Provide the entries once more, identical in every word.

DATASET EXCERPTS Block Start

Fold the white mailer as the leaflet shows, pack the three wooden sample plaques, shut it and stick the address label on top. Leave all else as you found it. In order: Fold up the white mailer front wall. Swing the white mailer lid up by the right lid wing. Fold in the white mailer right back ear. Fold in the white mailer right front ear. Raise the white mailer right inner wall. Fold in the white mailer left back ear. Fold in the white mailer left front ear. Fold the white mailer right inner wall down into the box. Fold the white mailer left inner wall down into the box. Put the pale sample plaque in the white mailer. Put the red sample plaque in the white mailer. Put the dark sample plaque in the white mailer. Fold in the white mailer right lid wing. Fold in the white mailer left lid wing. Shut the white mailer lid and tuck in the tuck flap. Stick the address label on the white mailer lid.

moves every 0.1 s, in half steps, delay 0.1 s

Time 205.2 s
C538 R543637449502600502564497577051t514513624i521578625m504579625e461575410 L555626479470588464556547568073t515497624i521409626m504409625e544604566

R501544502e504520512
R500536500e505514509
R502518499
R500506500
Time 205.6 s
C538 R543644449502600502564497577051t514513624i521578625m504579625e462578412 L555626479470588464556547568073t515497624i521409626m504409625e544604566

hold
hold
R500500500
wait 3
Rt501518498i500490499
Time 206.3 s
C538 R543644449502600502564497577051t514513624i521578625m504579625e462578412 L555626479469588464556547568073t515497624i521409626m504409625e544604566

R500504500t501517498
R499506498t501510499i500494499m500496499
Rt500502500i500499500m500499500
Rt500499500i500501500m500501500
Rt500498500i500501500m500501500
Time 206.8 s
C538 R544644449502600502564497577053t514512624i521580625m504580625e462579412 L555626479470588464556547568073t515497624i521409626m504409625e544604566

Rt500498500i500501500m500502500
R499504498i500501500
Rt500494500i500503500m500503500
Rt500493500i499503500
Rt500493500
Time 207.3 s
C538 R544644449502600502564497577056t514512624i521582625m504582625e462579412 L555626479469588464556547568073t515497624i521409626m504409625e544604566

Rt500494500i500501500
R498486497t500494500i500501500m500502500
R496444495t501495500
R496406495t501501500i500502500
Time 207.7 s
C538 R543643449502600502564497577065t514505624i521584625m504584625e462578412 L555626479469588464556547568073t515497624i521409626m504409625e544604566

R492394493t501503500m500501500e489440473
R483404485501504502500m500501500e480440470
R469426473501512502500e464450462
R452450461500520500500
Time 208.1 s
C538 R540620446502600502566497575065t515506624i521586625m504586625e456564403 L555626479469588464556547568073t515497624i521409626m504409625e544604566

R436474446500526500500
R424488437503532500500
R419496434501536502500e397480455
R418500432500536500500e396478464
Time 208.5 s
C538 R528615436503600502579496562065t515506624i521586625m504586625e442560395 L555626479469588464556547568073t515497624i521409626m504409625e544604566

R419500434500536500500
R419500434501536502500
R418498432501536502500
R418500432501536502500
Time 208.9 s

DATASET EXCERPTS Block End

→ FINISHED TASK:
Fold the white mailer as the leaflet shows, pack the three wooden sample plaques, shut it and stick the address label on top. Leave all else as you found it. In order: Fold up the white mailer front wall. Swing the white mailer lid up by the right lid wing. Fold in the white mailer right back ear. Fold in the white mailer right front ear. Raise the white mailer right inner wall. Fold in the white mailer left back ear. Fold in the white mailer left front ear. Fold the white mailer right inner wall down into the box. Fold the white mailer left inner wall down into the box. Put the pale sample plaque in the white mailer. Put the red sample plaque in the white mailer. Put the dark sample plaque in the white mailer. Fold in the white mailer right lid wing. Fold in the white mailer left lid wing. Shut the white mailer lid and tuck in the tuck flap. Stick the address label on the white mailer lid.

moves every 0.1 s, in half steps, delay 0.1 s

Time 205.2 s
C538 R543637449502600502564497577051t514513624i521578625m504579625e461575410 L555626479470588464556547568073t515497624i521409626m504409625e544604566

R501544502e504520512
R500536500e505514509
R502518499
R500506500
Time 205.6 s
C538 R543644449502600502564497577051t514513624i521578625m504579625e462578412 L555626479470588464556547568073t515497624i521409626m504409625e544604566

hold
hold
R500500500
wait 3
Rt501518498i500490499
Time 206.3 s
C538 R543644449502600502564497577051t514513624i521578625m504579625e462578412 L555626479469588464556547568073t515497624i521409626m504409625e544604566

R500504500t501517498
R499506498t501510499i500494499m500496499
Rt500502500i500499500m500499500
Rt500499500i500501500m500501500
Rt500498500i500501500m500501500
Time 206.8 s
C538 R544644449502600502564497577053t514512624i521580625m504580625e462579412 L555626479470588464556547568073t515497624i521409626m504409625e544604566

Rt500498500i500501500m500502500
R499504498i500501500
Rt500494500i500503500m500503500
Rt500493500i499503500
Rt500493500
Time 207.3 s
C538 R544644449502600502564497577056t514512624i521582625m504582625e462579412 L555626479469588464556547568073t515497624i521409626m504409625e544604566

Rt500494500i500501500
R498486497t500494500i500501500m500502500
R496444495t501495500
R496406495t501501500i500502500
Time 207.7 s
C538 R543643449502600502564497577065t514505624i521584625m504584625e462578412 L555626479469588464556547568073t515497624i521409626m504409625e544604566

R492394493t501503500m500501500e489440473
R483404485501504502500m500501500e480440470
R469426473501512502500e464450462
R452450461500520500500
Time 208.1 s
C538 R540620446502600502566497575065t515506624i521586625m504586625e456564403 L555626479469588464556547568073t515497624i521409626m504409625e544604566

R436474446500526500500
R424488437503532500500
R419496434501536502500e397480455
R418500432500536500500e396478464
Time 208.5 s
C538 R528615436503600502579496562065t515506624i521586625m504586625e442560395 L555626479469588464556547568073t515497624i521409626m504409625e544604566

R419500434500536500500
R419500434501536502500
R418498432501536502500
R418500432501536502500
Time 208.9 s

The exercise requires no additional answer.